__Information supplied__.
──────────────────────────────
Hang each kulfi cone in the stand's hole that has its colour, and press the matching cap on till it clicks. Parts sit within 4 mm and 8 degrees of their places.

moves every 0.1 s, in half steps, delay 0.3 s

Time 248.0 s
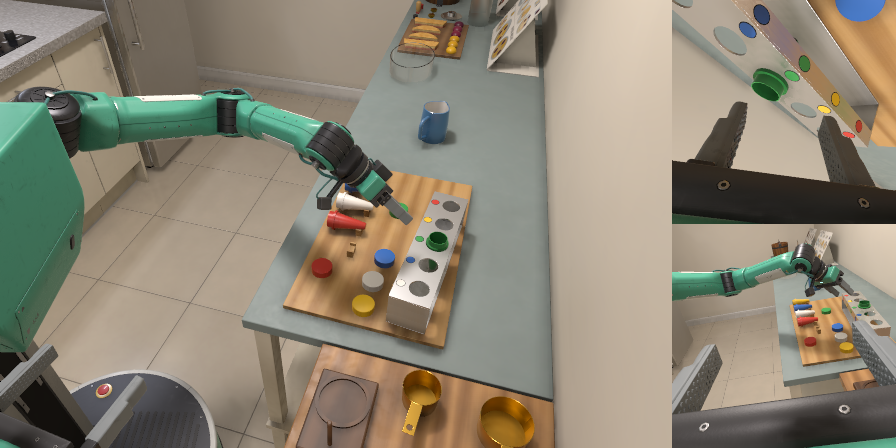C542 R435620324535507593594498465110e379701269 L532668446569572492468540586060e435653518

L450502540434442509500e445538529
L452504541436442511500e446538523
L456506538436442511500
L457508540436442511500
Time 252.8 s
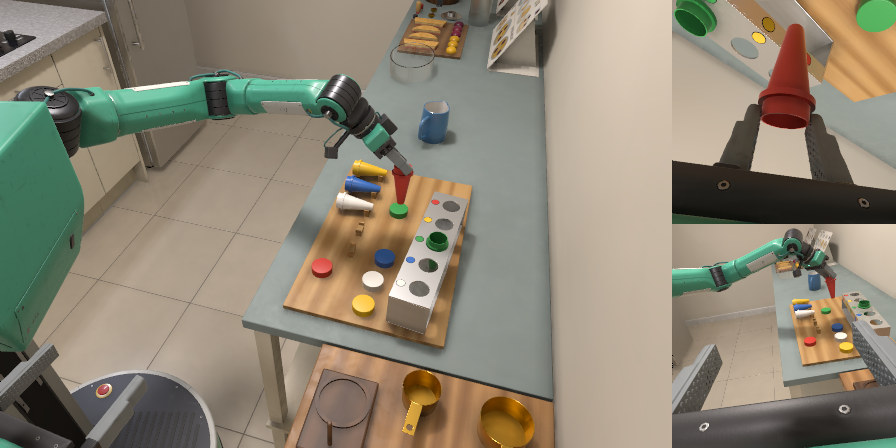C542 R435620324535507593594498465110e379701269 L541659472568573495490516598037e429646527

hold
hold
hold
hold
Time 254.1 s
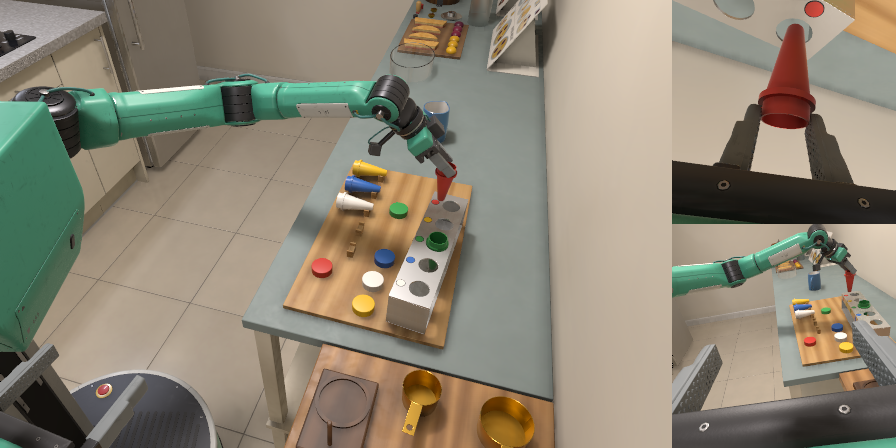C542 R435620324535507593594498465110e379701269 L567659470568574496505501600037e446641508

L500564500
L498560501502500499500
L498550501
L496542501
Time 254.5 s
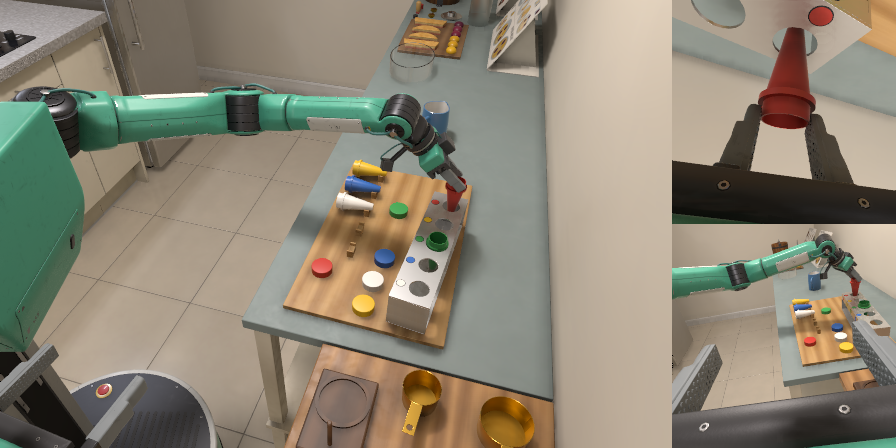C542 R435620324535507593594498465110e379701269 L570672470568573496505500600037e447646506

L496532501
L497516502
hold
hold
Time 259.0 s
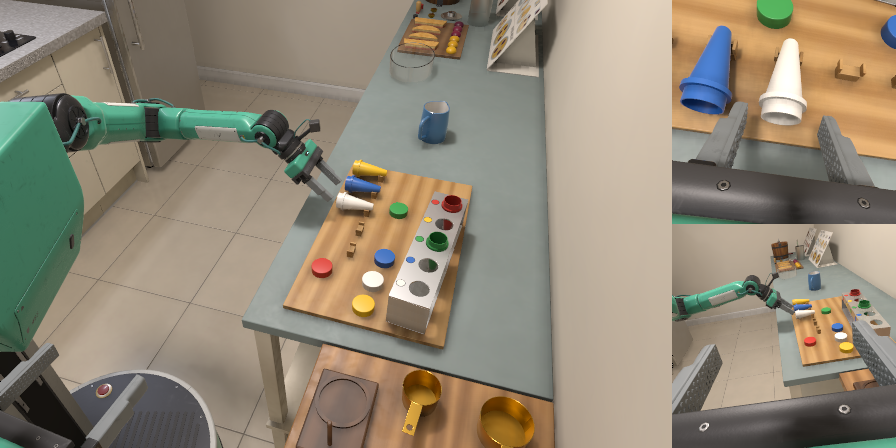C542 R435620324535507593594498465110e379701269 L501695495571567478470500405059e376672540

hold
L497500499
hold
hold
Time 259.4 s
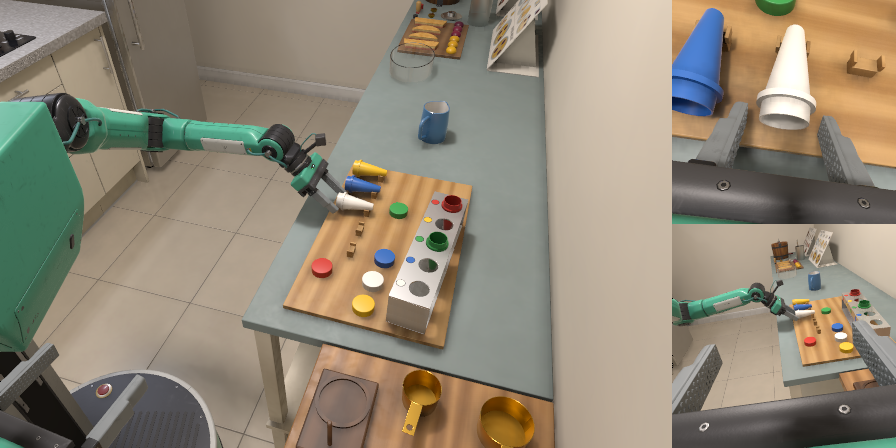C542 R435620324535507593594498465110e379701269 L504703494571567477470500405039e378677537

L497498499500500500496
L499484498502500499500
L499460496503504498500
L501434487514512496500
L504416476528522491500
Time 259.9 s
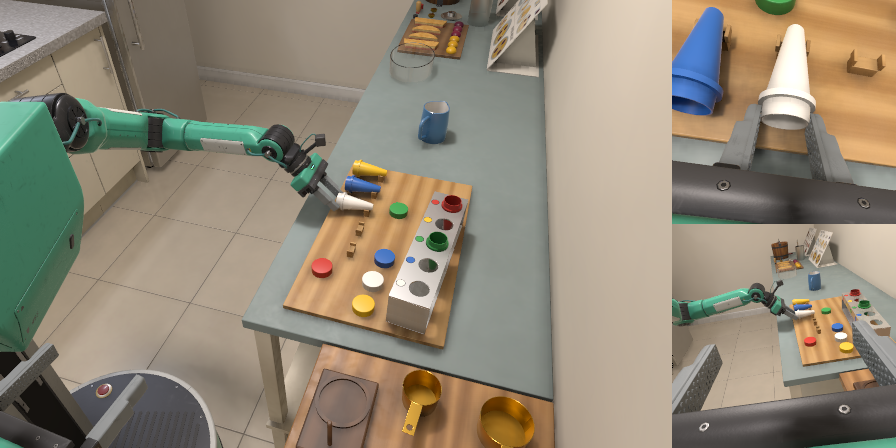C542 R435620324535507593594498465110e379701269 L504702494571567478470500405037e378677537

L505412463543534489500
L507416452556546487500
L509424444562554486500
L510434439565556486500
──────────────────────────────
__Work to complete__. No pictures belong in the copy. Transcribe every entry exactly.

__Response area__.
Hang each kulfi cone in the stand's hole that has its colour, and press the matching cap on till it clicks. Parts sit within 4 mm and 8 degrees of their places.

moves every 0.1 s, in half steps, delay 0.3 s

Time 248.0 s
C542 R435620324535507593594498465110e379701269 L532668446569572492468540586060e435653518

L450502540434442509500e445538529
L452504541436442511500e446538523
L456506538436442511500
L457508540436442511500
Time 252.8 s
C542 R435620324535507593594498465110e379701269 L541659472568573495490516598037e429646527

hold
hold
hold
hold
Time 254.1 s
C542 R435620324535507593594498465110e379701269 L567659470568574496505501600037e446641508

L500564500
L498560501502500499500
L498550501
L496542501
Time 254.5 s
C542 R435620324535507593594498465110e379701269 L570672470568573496505500600037e447646506

L496532501
L497516502
hold
hold
Time 259.0 s
C542 R435620324535507593594498465110e379701269 L501695495571567478470500405059e376672540

hold
L497500499
hold
hold
Time 259.4 s
C542 R435620324535507593594498465110e379701269 L504703494571567477470500405039e378677537

L497498499500500500496
L499484498502500499500
L499460496503504498500
L501434487514512496500
L504416476528522491500
Time 259.9 s
C542 R435620324535507593594498465110e379701269 L504702494571567478470500405037e378677537

L505412463543534489500
L507416452556546487500
L509424444562554486500
L510434439565556486500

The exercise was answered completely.